The left rudder 36 is mounted on a left axle 48 and rotates about the axle. The left axle 48 is mounted in the board 20 perpendicular to the lower surface 50. The control handle 34 provides a means for controlling the left rudder 36 and rotates on a separate right axle 52 on the right side of the board as shown below in FIG. 3. The right axle 52 is perpendicular to the upper surface 26. The handle 34 has a crank arm 54 that is mounted on the right axle 52 and a hand grip portion 56 perpendicular to the upper side of the crank arm and parallel to the right axle 52. The configuration of the control handle 34 allows the surfer to hold and rotate the handle while maintaining his elbow on the upper surface 26 of the board if desired. As shown in FIG. 2, the hand grip portion 56 is cylindrical with an outer covering of foam. Other forms of hand grips may be provided including spherical or contoured. The left skag 38 is rigidly attached to the lower surface 50 and keeps the rear 40 of the board tracking after the front 30.

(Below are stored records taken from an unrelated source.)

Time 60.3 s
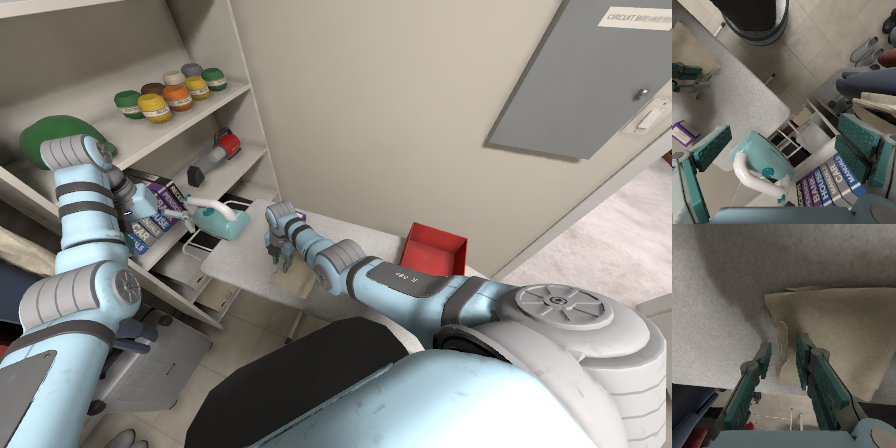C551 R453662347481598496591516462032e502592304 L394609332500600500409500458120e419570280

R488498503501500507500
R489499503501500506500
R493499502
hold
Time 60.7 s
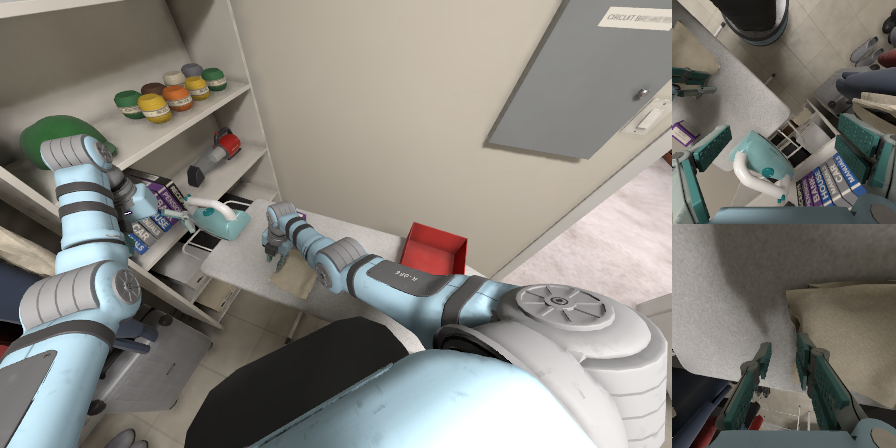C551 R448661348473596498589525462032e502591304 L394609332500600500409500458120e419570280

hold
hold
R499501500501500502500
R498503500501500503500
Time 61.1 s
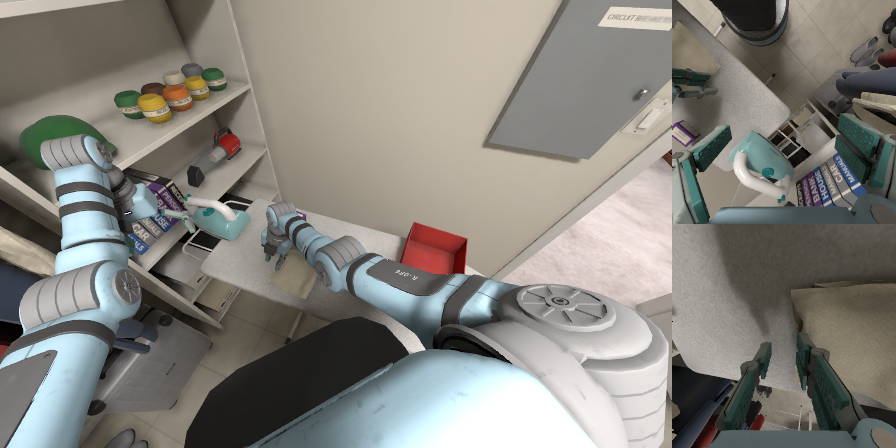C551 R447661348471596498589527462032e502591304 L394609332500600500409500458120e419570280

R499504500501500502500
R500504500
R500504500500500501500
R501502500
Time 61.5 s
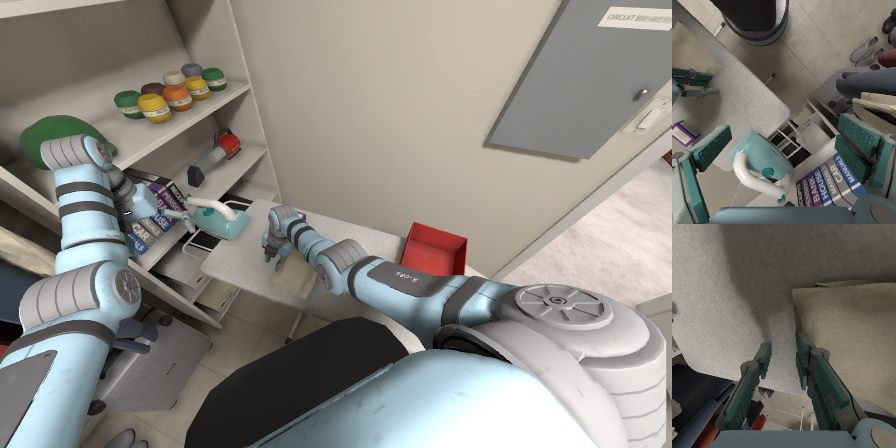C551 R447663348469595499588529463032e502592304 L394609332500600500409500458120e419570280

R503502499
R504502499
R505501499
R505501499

FIG. 3 is a top plan view of the body board 20 with the bottom features shown in shadow outlines. The front 30, rear 40, left lateral side 58, and right lateral side 60 define the outer shape of the board. The board 20 may be divided along the lines 62 and 64 into a front left quadrant 66, a front right quadrant 68, a rear left quadrant 70, and a rear right quadrant 72. The left rudder 36 is positioned in the front left quadrant 66 on the left axle 48. The axle 48 is located approximately in the middle of the quadrant 66 longitudinally and adjacent the left lateral side 58 laterally. The right rudder 74 is positioned in the front right quadrant 68 on the right axle 52. The axle 52 is located approximately in the middle of the quadrant longitudinally and adjacent the right lateral side 60 laterally. The left skag 38 is positioned in the rear left quadrant 70 adjacent the rear 40 and the right skag 76 is positioned in the rear right quadrant 72 also adjacent the rear 40.

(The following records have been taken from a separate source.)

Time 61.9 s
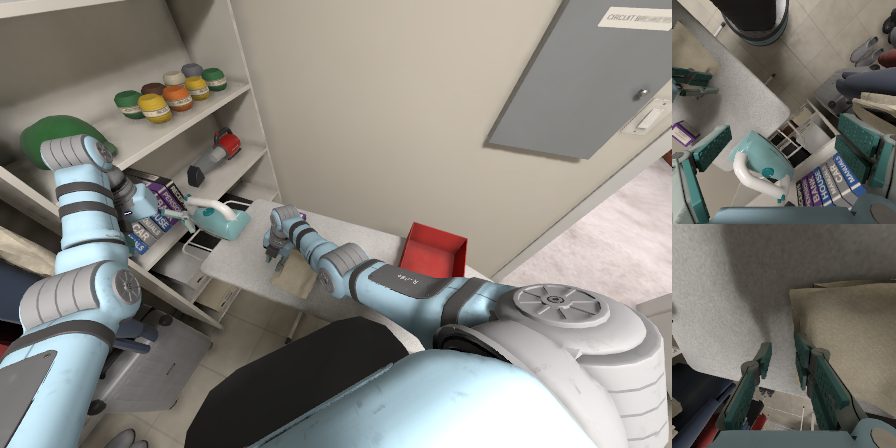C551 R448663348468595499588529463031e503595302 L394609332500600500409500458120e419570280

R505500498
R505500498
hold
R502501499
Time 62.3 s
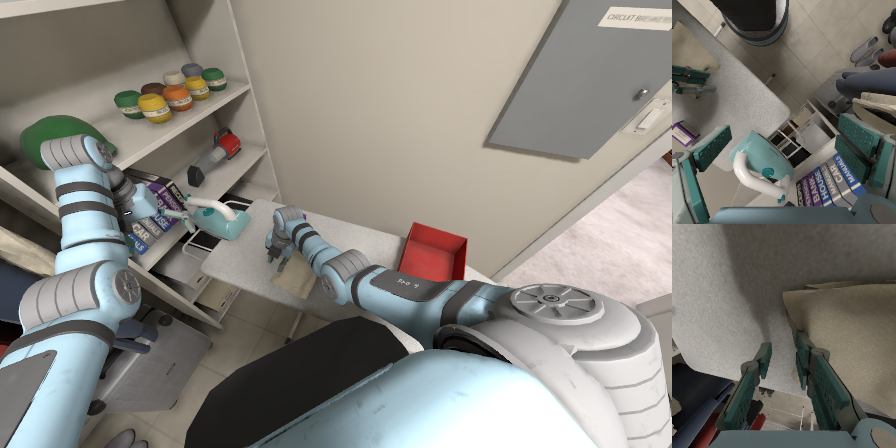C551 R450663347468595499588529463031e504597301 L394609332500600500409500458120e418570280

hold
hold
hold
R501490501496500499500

The relative placement of the rudders 36 and 74 to the board 20 and to the skags 38 and 76 provides optimal effective control of all four active corners of the board. The placement of the rudders 36 and 74 toward the front 30 and the skags 38 and 76 at the rear 40 takes account of the overall balance of the board 20 during use. The front half (quadrants 66 and 68) carries relatively little weight during a run and is therefore easy to maneuver. The rear half (quadrants 70 and 72) carries most of the weight and therefore serves as a natural pivot. However, the rudders 36 and 74 are not placed exactly at the front 30 because the front is often out of the water. The front 30 is bent slightly upward to form a bow as shown in FIG. 2. The front 30 is also lifted away from the water continuously by the combined action of the surfer holding and lifting the front 30 and the location of the majority of the weight toward the rear rotating the rear downward and the front upward. Therefore, in order to assure contact of the rudders 36 and 74 with the water most of the time, the rudders 36 and 74 are located half way down the front quadrants 66 and 68.

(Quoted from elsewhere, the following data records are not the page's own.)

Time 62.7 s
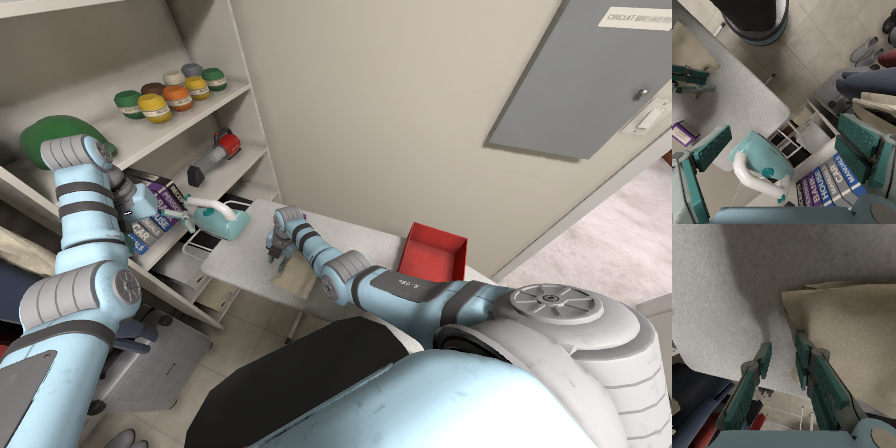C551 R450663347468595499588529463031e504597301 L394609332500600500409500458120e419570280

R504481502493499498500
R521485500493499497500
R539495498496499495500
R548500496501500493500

During a run as shown in FIG. 1, the surfer 22 angles the board 20 down the face 24 of the wave. The curl of the wave throws the lower rudder deep into the water and tends to lift the upper rudder out of the water (right rudder 74 and left rudder 36, respectively). Most or all of the control is therefore provided by the lower rudder. The positioning of the rudders 36 and 74 toward the lateral sides 58 and 60 enhances this control. When the surfer 22 reverses the direction of travel down the face 24 of the wave toward the viewer, the relative positions of the rudders is reversed. The left rudder 36 becomes the effective control rudder and the right rudder 74 may be lifted out of the water.
As shown in FIG. 3, the control handle 34 is positioned on the right axle 52 with the crank arm 54 moved approximately 45° to the left of the direction of the right rudder 74 as indicated by the arrows 78 placing the hand grip portion 56 out of alignment with the rudder indicated by the line 80. When the surfer lies on the board 20 and uses his right hand, he holds the hand grip portion 56 with his upper right arm substantially in alignment with the rudder 74 in the straight ahead position. In this position, the right hand is bent 45° from the line of the upper right arm matching the angle of the crank arm 54 to the rudder 74. Movement of the hand 32 to the right 45° into alignment with the upper right arm swings the rudder 74 to the left 45° as represented by the arrows 82 turning the board 20 toward the right. Movement of the hand 32 to the left 45° as indicated by the arrows 84 turns the board 20 toward the left.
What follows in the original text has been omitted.